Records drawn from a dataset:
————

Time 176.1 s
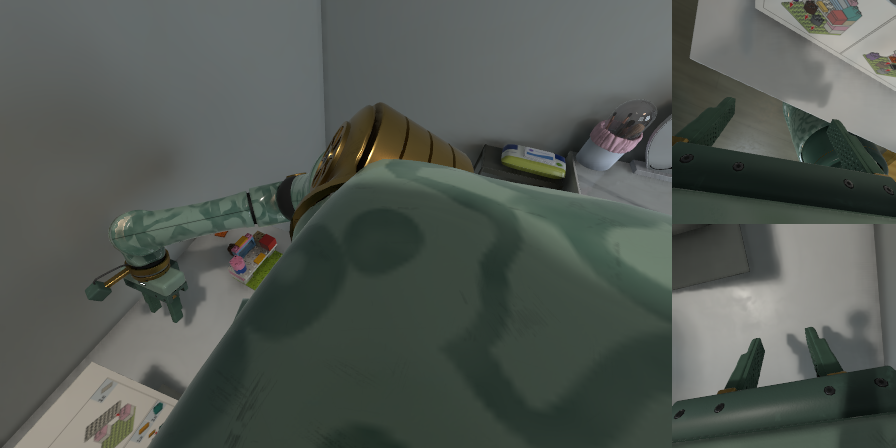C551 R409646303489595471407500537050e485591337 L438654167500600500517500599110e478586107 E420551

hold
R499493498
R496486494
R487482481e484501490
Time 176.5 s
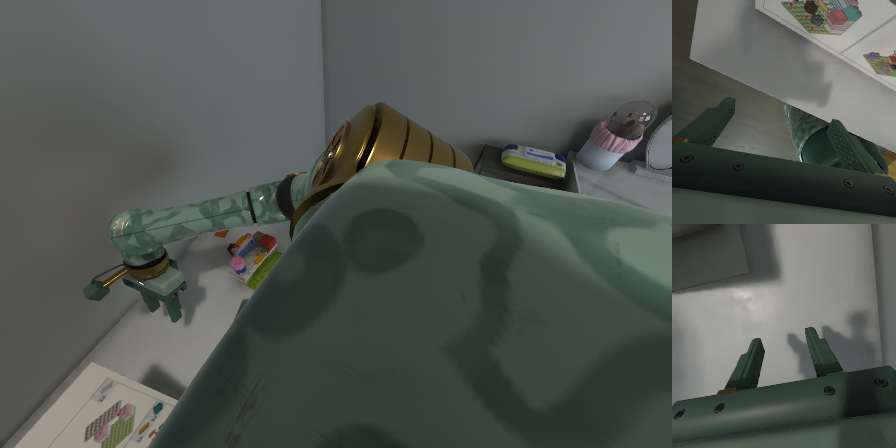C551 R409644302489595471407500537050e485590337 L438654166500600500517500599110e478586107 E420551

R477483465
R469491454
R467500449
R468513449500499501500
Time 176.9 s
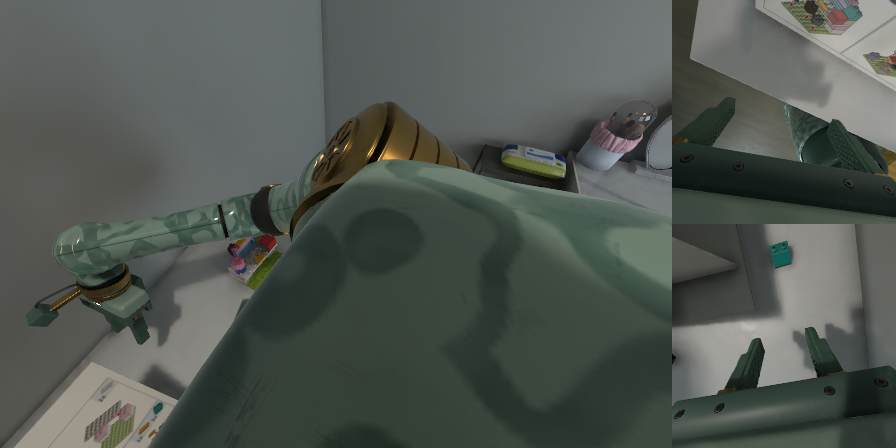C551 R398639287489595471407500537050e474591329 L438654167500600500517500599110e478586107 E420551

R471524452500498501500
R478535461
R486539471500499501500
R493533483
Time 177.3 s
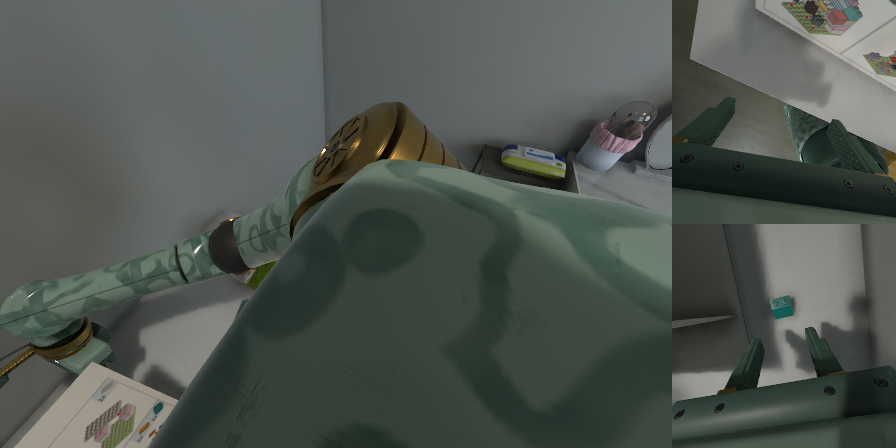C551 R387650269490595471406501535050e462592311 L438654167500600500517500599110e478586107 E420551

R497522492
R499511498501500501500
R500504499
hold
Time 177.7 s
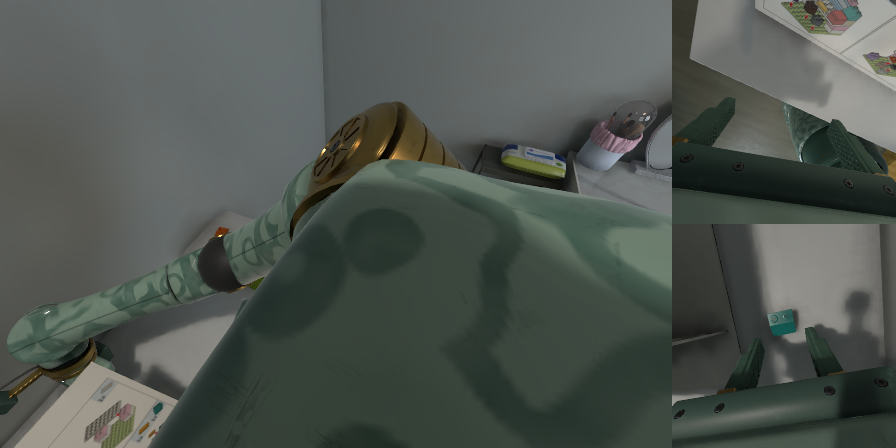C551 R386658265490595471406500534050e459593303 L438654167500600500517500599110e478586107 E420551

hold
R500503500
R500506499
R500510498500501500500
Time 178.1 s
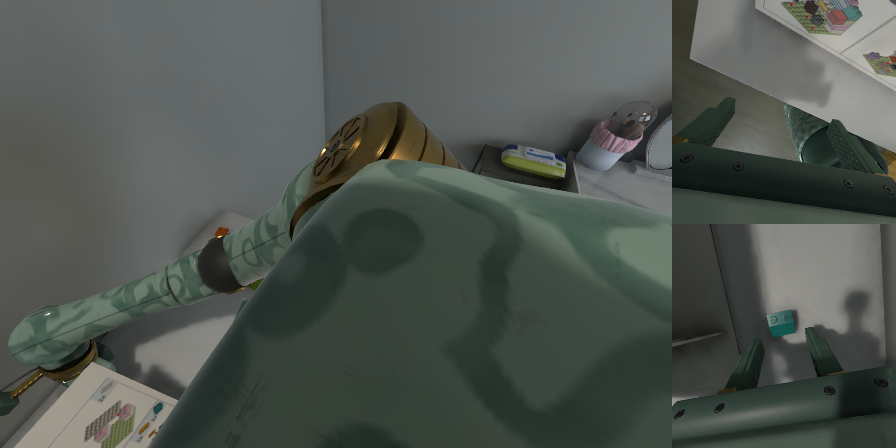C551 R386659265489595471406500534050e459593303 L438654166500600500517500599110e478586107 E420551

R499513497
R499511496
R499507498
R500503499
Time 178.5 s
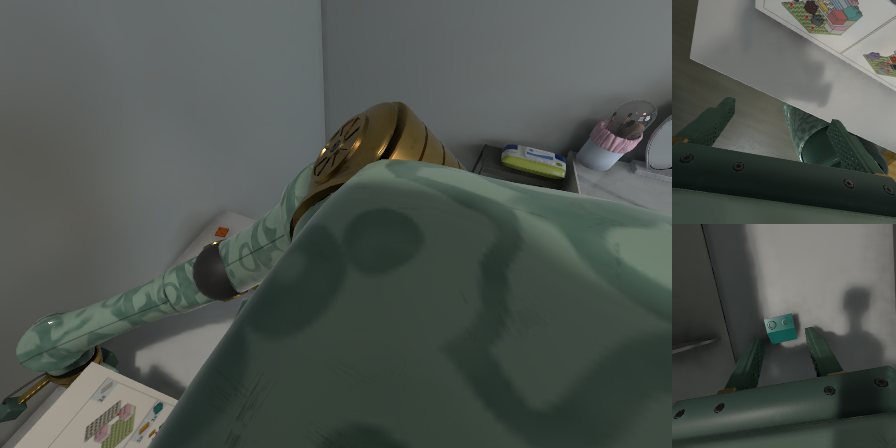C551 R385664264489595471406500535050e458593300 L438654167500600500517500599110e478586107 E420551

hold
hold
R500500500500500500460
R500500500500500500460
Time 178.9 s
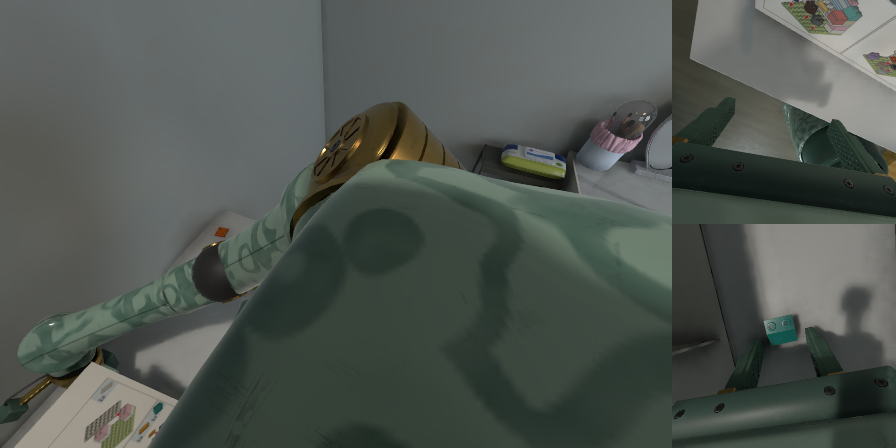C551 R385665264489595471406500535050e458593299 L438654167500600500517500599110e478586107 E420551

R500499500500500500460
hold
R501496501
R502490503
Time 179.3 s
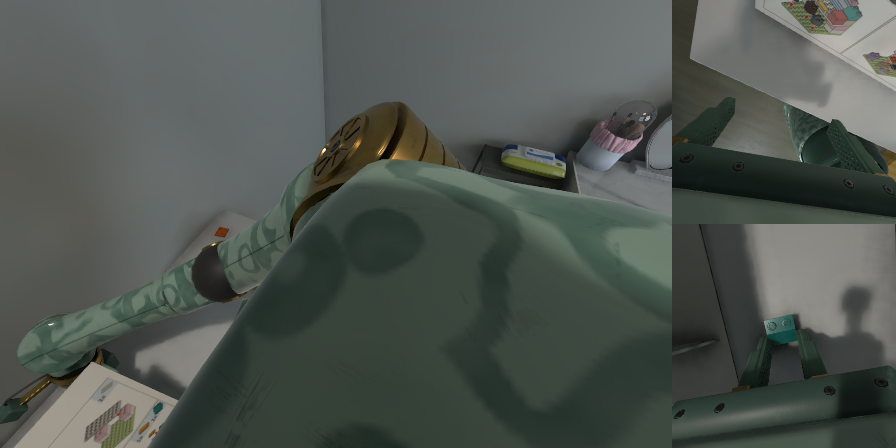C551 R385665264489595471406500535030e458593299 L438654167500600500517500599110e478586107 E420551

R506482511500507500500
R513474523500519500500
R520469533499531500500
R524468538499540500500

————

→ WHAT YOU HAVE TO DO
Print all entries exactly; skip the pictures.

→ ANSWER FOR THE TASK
Time 176.1 s
C551 R409646303489595471407500537050e485591337 L438654167500600500517500599110e478586107 E420551

hold
R499493498
R496486494
R487482481e484501490
Time 176.5 s
C551 R409644302489595471407500537050e485590337 L438654166500600500517500599110e478586107 E420551

R477483465
R469491454
R467500449
R468513449500499501500
Time 176.9 s
C551 R398639287489595471407500537050e474591329 L438654167500600500517500599110e478586107 E420551

R471524452500498501500
R478535461
R486539471500499501500
R493533483
Time 177.3 s
C551 R387650269490595471406501535050e462592311 L438654167500600500517500599110e478586107 E420551

R497522492
R499511498501500501500
R500504499
hold
Time 177.7 s
C551 R386658265490595471406500534050e459593303 L438654167500600500517500599110e478586107 E420551

hold
R500503500
R500506499
R500510498500501500500
Time 178.1 s
C551 R386659265489595471406500534050e459593303 L438654166500600500517500599110e478586107 E420551

R499513497
R499511496
R499507498
R500503499
Time 178.5 s
C551 R385664264489595471406500535050e458593300 L438654167500600500517500599110e478586107 E420551

hold
hold
R500500500500500500460
R500500500500500500460
Time 178.9 s
C551 R385665264489595471406500535050e458593299 L438654167500600500517500599110e478586107 E420551

R500499500500500500460
hold
R501496501
R502490503
Time 179.3 s
C551 R385665264489595471406500535030e458593299 L438654167500600500517500599110e478586107 E420551

R506482511500507500500
R513474523500519500500
R520469533499531500500
R524468538499540500500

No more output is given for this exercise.